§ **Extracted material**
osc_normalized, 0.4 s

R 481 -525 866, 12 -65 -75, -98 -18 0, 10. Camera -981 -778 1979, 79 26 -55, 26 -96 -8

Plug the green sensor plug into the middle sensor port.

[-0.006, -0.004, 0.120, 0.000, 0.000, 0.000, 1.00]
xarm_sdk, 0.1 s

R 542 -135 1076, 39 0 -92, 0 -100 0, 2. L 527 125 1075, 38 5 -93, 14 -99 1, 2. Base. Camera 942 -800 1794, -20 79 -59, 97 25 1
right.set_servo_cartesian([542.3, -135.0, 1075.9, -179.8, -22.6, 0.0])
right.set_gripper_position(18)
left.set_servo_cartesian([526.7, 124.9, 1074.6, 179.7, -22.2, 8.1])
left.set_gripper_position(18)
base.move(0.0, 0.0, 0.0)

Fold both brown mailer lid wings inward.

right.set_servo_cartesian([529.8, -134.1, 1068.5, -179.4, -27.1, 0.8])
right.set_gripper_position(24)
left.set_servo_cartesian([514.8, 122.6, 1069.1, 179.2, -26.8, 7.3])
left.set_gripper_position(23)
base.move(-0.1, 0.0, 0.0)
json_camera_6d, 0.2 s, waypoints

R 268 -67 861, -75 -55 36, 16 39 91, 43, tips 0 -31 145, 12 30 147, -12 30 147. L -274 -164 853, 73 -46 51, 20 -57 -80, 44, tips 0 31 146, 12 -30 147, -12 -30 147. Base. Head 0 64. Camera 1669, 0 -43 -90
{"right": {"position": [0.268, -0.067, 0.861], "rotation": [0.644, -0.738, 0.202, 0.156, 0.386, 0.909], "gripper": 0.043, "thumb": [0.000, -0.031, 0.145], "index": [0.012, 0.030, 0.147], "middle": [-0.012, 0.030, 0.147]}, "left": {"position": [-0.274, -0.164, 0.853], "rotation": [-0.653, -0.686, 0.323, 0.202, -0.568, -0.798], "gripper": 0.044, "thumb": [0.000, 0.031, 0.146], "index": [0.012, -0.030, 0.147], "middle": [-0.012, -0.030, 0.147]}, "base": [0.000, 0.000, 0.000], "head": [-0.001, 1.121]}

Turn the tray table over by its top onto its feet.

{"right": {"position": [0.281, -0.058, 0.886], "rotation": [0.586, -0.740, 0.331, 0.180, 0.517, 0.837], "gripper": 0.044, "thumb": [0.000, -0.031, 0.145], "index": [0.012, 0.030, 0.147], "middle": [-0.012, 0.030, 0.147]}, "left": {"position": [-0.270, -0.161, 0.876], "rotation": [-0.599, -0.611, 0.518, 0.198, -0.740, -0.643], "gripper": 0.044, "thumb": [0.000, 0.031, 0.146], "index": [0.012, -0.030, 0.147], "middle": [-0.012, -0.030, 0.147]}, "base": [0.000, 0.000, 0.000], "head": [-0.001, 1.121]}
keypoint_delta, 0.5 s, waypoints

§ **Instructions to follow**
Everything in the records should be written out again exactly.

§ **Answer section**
osc_normalized, 0.4 s

R 481 -525 866, 12 -65 -75, -98 -18 0, 10. Camera -981 -778 1979, 79 26 -55, 26 -96 -8

Plug the green sensor plug into the middle sensor port.

[-0.006, -0.004, 0.120, 0.000, 0.000, 0.000, 1.00]
xarm_sdk, 0.1 s

R 542 -135 1076, 39 0 -92, 0 -100 0, 2. L 527 125 1075, 38 5 -93, 14 -99 1, 2. Base. Camera 942 -800 1794, -20 79 -59, 97 25 1
right.set_servo_cartesian([542.3, -135.0, 1075.9, -179.8, -22.6, 0.0])
right.set_gripper_position(18)
left.set_servo_cartesian([526.7, 124.9, 1074.6, 179.7, -22.2, 8.1])
left.set_gripper_position(18)
base.move(0.0, 0.0, 0.0)

Fold both brown mailer lid wings inward.

right.set_servo_cartesian([529.8, -134.1, 1068.5, -179.4, -27.1, 0.8])
right.set_gripper_position(24)
left.set_servo_cartesian([514.8, 122.6, 1069.1, 179.2, -26.8, 7.3])
left.set_gripper_position(23)
base.move(-0.1, 0.0, 0.0)
json_camera_6d, 0.2 s, waypoints

R 268 -67 861, -75 -55 36, 16 39 91, 43, tips 0 -31 145, 12 30 147, -12 30 147. L -274 -164 853, 73 -46 51, 20 -57 -80, 44, tips 0 31 146, 12 -30 147, -12 -30 147. Base. Head 0 64. Camera 1669, 0 -43 -90
{"right": {"position": [0.268, -0.067, 0.861], "rotation": [0.644, -0.738, 0.202, 0.156, 0.386, 0.909], "gripper": 0.043, "thumb": [0.000, -0.031, 0.145], "index": [0.012, 0.030, 0.147], "middle": [-0.012, 0.030, 0.147]}, "left": {"position": [-0.274, -0.164, 0.853], "rotation": [-0.653, -0.686, 0.323, 0.202, -0.568, -0.798], "gripper": 0.044, "thumb": [0.000, 0.031, 0.146], "index": [0.012, -0.030, 0.147], "middle": [-0.012, -0.030, 0.147]}, "base": [0.000, 0.000, 0.000], "head": [-0.001, 1.121]}

Turn the tray table over by its top onto its feet.

{"right": {"position": [0.281, -0.058, 0.886], "rotation": [0.586, -0.740, 0.331, 0.180, 0.517, 0.837], "gripper": 0.044, "thumb": [0.000, -0.031, 0.145], "index": [0.012, 0.030, 0.147], "middle": [-0.012, 0.030, 0.147]}, "left": {"position": [-0.270, -0.161, 0.876], "rotation": [-0.599, -0.611, 0.518, 0.198, -0.740, -0.643], "gripper": 0.044, "thumb": [0.000, 0.031, 0.146], "index": [0.012, -0.030, 0.147], "middle": [-0.012, -0.030, 0.147]}, "base": [0.000, 0.000, 0.000], "head": [-0.001, 1.121]}
keypoint_delta, 0.5 s, waypoints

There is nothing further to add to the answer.